An Empirical study on model pruning and quantization
In machine learning, model compression is vital for resource-constrained Internet of Things (IoT) devices, such as unmanned aerial vehicles (UAVs) and wearable devices. Currently, there are some state-of-the-art (SOTA) compression methods, but little study is conducted to evaluate these techniques across different models and datasets.
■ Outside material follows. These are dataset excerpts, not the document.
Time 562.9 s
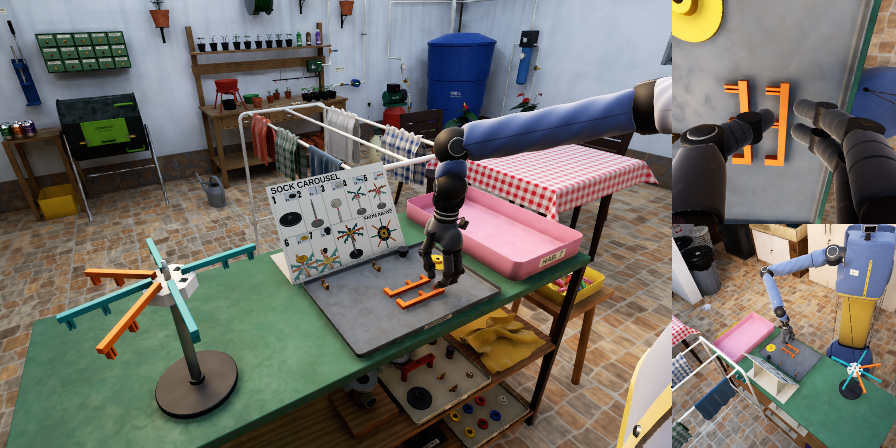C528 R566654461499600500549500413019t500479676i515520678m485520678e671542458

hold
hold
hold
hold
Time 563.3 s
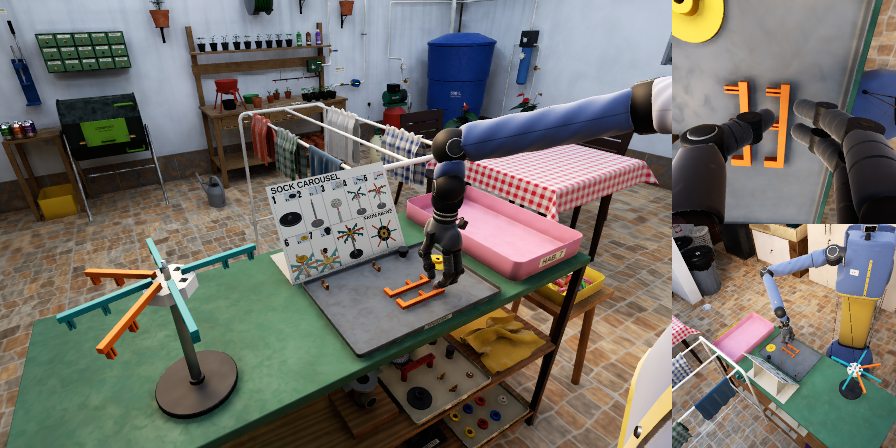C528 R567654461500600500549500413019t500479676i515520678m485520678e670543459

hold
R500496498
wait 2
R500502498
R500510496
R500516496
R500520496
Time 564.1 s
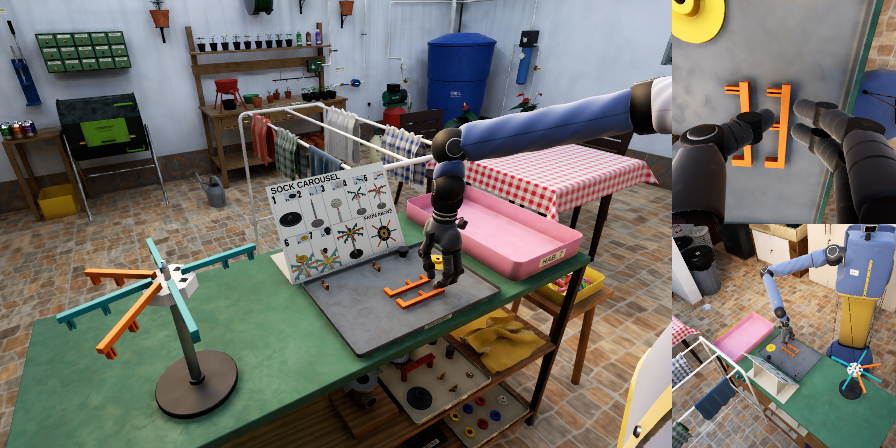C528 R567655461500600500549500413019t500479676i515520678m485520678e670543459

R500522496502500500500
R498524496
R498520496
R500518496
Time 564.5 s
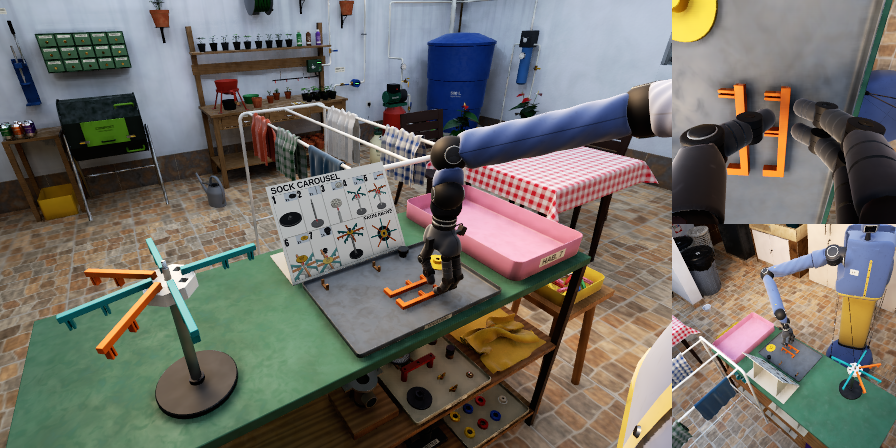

In this paper, we present an in-depth study on two SOTA model compression methods, pruning and quantization. We apply these methods on AlexNet, ResNet18, VGG16BN and VGG19BN, with three well-known datasets, Fashion-MNIST, CIFAR-10, and UCI-HAR. Through our study, we draw the conclusion that, applying pruning and retraining could keep the performance (average less than 0.5% degrade) while reducing the model size (at 10⇥ compression rate) on spatial domain datasets (e.g. pictures); the performance on temporal domain datasets (e.g. motion sensors data) degrades more (average about 5.0% degrade); the performance of quantization is related with the pruning rate, network architecture, and clustering methods. We also conduct comparative experiments on knowledge distillation. The result indicates that more prerequisites need to be satisfied when using the knowledge distillation to achieve average performance.
Finally, we provide some interesting directions for future research.